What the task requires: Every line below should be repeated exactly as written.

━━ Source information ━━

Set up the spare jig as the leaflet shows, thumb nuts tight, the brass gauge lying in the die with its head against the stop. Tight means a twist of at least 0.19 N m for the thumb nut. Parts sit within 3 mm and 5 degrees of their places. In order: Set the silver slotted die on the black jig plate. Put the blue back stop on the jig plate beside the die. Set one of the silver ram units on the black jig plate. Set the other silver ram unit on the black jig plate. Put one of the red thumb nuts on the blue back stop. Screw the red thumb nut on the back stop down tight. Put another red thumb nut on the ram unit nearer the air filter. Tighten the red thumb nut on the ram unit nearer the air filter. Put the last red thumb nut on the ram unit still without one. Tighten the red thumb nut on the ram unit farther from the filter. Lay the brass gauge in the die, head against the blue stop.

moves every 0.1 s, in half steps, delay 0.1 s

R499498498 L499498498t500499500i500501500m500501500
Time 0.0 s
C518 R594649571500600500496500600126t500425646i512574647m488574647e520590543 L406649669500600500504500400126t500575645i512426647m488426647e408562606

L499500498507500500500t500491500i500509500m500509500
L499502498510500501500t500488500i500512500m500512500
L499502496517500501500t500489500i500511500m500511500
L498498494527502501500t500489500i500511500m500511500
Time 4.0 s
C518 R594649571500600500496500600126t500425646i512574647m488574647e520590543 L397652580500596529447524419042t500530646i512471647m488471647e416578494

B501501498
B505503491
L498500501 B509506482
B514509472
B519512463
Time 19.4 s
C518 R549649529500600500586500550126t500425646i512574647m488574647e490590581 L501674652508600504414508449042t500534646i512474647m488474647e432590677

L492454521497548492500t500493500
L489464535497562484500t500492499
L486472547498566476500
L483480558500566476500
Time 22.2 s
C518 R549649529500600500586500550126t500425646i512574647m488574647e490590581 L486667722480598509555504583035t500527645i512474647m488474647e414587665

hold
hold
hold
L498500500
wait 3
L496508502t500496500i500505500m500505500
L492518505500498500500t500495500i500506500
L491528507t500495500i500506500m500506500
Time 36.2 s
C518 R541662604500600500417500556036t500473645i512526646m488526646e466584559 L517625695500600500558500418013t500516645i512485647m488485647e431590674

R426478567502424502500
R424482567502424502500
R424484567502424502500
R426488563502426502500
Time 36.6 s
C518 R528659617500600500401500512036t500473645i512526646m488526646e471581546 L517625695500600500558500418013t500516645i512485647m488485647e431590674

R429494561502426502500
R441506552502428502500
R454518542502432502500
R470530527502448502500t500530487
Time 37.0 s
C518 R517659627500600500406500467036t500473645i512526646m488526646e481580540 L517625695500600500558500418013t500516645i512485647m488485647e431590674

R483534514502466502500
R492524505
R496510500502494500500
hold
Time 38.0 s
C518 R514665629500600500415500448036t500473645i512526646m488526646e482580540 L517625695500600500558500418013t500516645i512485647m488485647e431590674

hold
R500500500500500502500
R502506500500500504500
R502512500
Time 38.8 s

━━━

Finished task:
Set up the spare jig as the leaflet shows, thumb nuts tight, the brass gauge lying in the die with its head against the stop. Tight means a twist of at least 0.19 N m for the thumb nut. Parts sit within 3 mm and 5 degrees of their places. In order: Set the silver slotted die on the black jig plate. Put the blue back stop on the jig plate beside the die. Set one of the silver ram units on the black jig plate. Set the other silver ram unit on the black jig plate. Put one of the red thumb nuts on the blue back stop. Screw the red thumb nut on the back stop down tight. Put another red thumb nut on the ram unit nearer the air filter. Tighten the red thumb nut on the ram unit nearer the air filter. Put the last red thumb nut on the ram unit still without one. Tighten the red thumb nut on the ram unit farther from the filter. Lay the brass gauge in the die, head against the blue stop.

moves every 0.1 s, in half steps, delay 0.1 s

R499498498 L499498498t500499500i500501500m500501500
Time 0.0 s
C518 R594649571500600500496500600126t500425646i512574647m488574647e520590543 L406649669500600500504500400126t500575645i512426647m488426647e408562606

L499500498507500500500t500491500i500509500m500509500
L499502498510500501500t500488500i500512500m500512500
L499502496517500501500t500489500i500511500m500511500
L498498494527502501500t500489500i500511500m500511500
Time 4.0 s
C518 R594649571500600500496500600126t500425646i512574647m488574647e520590543 L397652580500596529447524419042t500530646i512471647m488471647e416578494

B501501498
B505503491
L498500501 B509506482
B514509472
B519512463
Time 19.4 s
C518 R549649529500600500586500550126t500425646i512574647m488574647e490590581 L501674652508600504414508449042t500534646i512474647m488474647e432590677

L492454521497548492500t500493500
L489464535497562484500t500492499
L486472547498566476500
L483480558500566476500
Time 22.2 s
C518 R549649529500600500586500550126t500425646i512574647m488574647e490590581 L486667722480598509555504583035t500527645i512474647m488474647e414587665

hold
hold
hold
L498500500
wait 3
L496508502t500496500i500505500m500505500
L492518505500498500500t500495500i500506500
L491528507t500495500i500506500m500506500
Time 36.2 s
C518 R541662604500600500417500556036t500473645i512526646m488526646e466584559 L517625695500600500558500418013t500516645i512485647m488485647e431590674

R426478567502424502500
R424482567502424502500
R424484567502424502500
R426488563502426502500
Time 36.6 s
C518 R528659617500600500401500512036t500473645i512526646m488526646e471581546 L517625695500600500558500418013t500516645i512485647m488485647e431590674

R429494561502426502500
R441506552502428502500
R454518542502432502500
R470530527502448502500t500530487
Time 37.0 s
C518 R517659627500600500406500467036t500473645i512526646m488526646e481580540 L517625695500600500558500418013t500516645i512485647m488485647e431590674

R483534514502466502500
R492524505
R496510500502494500500
hold
Time 38.0 s
C518 R514665629500600500415500448036t500473645i512526646m488526646e482580540 L517625695500600500558500418013t500516645i512485647m488485647e431590674

hold
R500500500500500502500
R502506500500500504500
R502512500
Time 38.8 s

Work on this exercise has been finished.